Aquella película poseía ecos de la tensión psicológica que maestros como Don Siegel sabían construir con precisión quirúrgica en obras como La invasión de los ladrones de cuerpos. Había en ella un respeto por el tempo narrativo que recordaba a los grandes del género.
Sin embargo, como suele ocurrir en esta industria obsesionada con explotar hasta la última gota de cualquier éxito modesto, ha llegado Black Phone 2 para recordarnos por qué ciertos relatos funcionan mejor como piezas únicas, completas en sí mismas.
La secuela, dirigida nuevamente por Scott Derrickson, nos transporta a principios de los años ochenta. Seguimos a Finney y su hermana Gwen tras su traumático encuentro con el Grabber. Esta vez, la acción se traslada a un campamento cristiano para jóvenes en las Montañas Rocosas.
Un escenario que, sobre el papel, prometía posibilidades narrativas interesantes.
Un retorno fantasmal que decepciona
La premisa inicial no carece de cierto atractivo: los hermanos protagonistas se ven envueltos en la investigación de una historia siniestra conectada con su propia familia. El filme mantiene el elemento distintivo de la franquicia: el uso de tecnología de comunicación obsoleta.

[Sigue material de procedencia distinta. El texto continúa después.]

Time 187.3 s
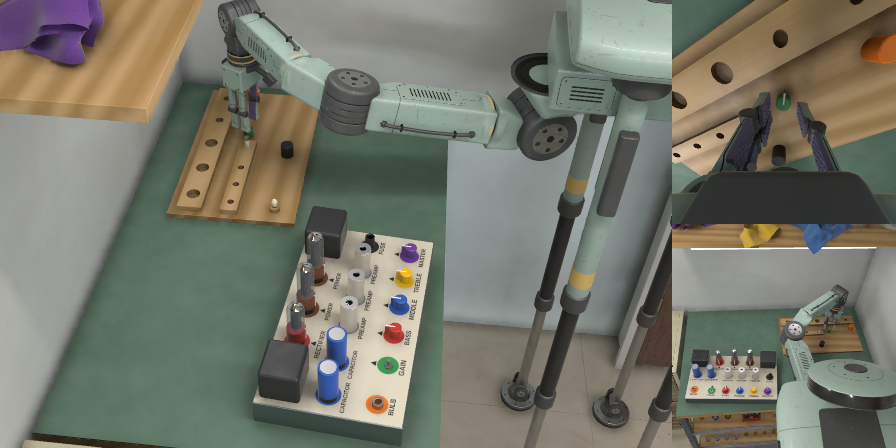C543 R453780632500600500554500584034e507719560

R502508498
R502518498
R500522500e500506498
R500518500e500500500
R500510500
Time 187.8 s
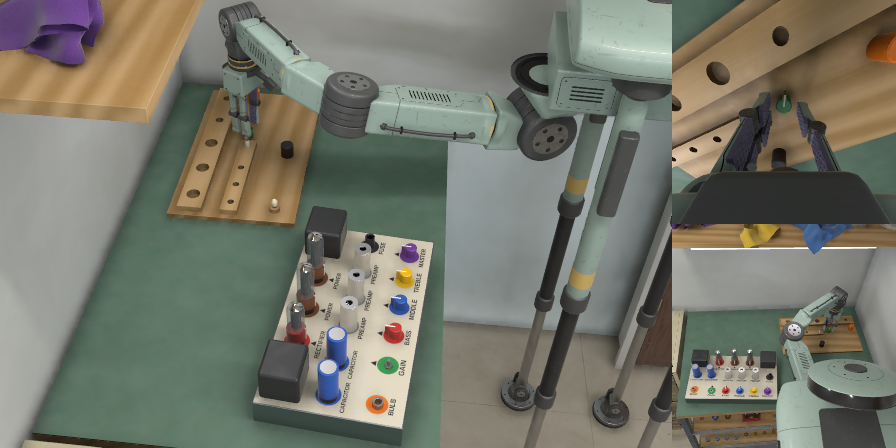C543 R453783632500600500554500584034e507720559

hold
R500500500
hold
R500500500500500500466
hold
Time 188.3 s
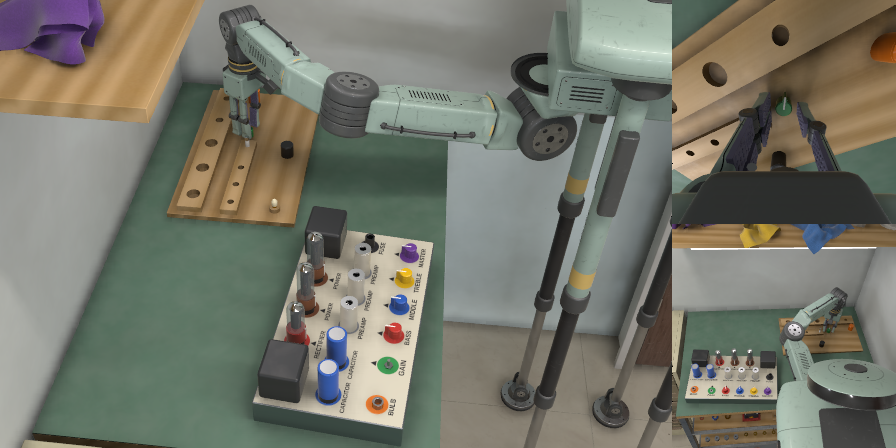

En este caso, teléfonos de monedas como conducto para la comunicación sobrenatural.
Ethan Hawke regresa en el papel del Grabber, ahora convertido en una entidad espectral que acecha los sueños de los protagonistas. Su presencia, que en la primera entrega resultaba genuinamente perturbadora, aquí se diluye en una serie de apariciones mecánicas.
Apariciones que carecen por completo de la tensión psicológica necesaria.
El problema fundamental radica en que Derrickson parece haber confundido la nostalgia con la creatividad. La película se esfuerza desesperadamente por evocar clásicos como Pesadilla en Elm Street de Wes Craven.
Pero lo hace de manera tan literal y carente de subtileza que el resultado final se antoja más bien una parodia involuntaria.
Recuerdo vívidamente aquella secuencia en la película de Craven donde Nancy se queda dormida en la bañera y la garra de Freddy emerge entre sus piernas. Un momento de terror puro que funcionaba porque Craven entendía el poder de la sugerencia.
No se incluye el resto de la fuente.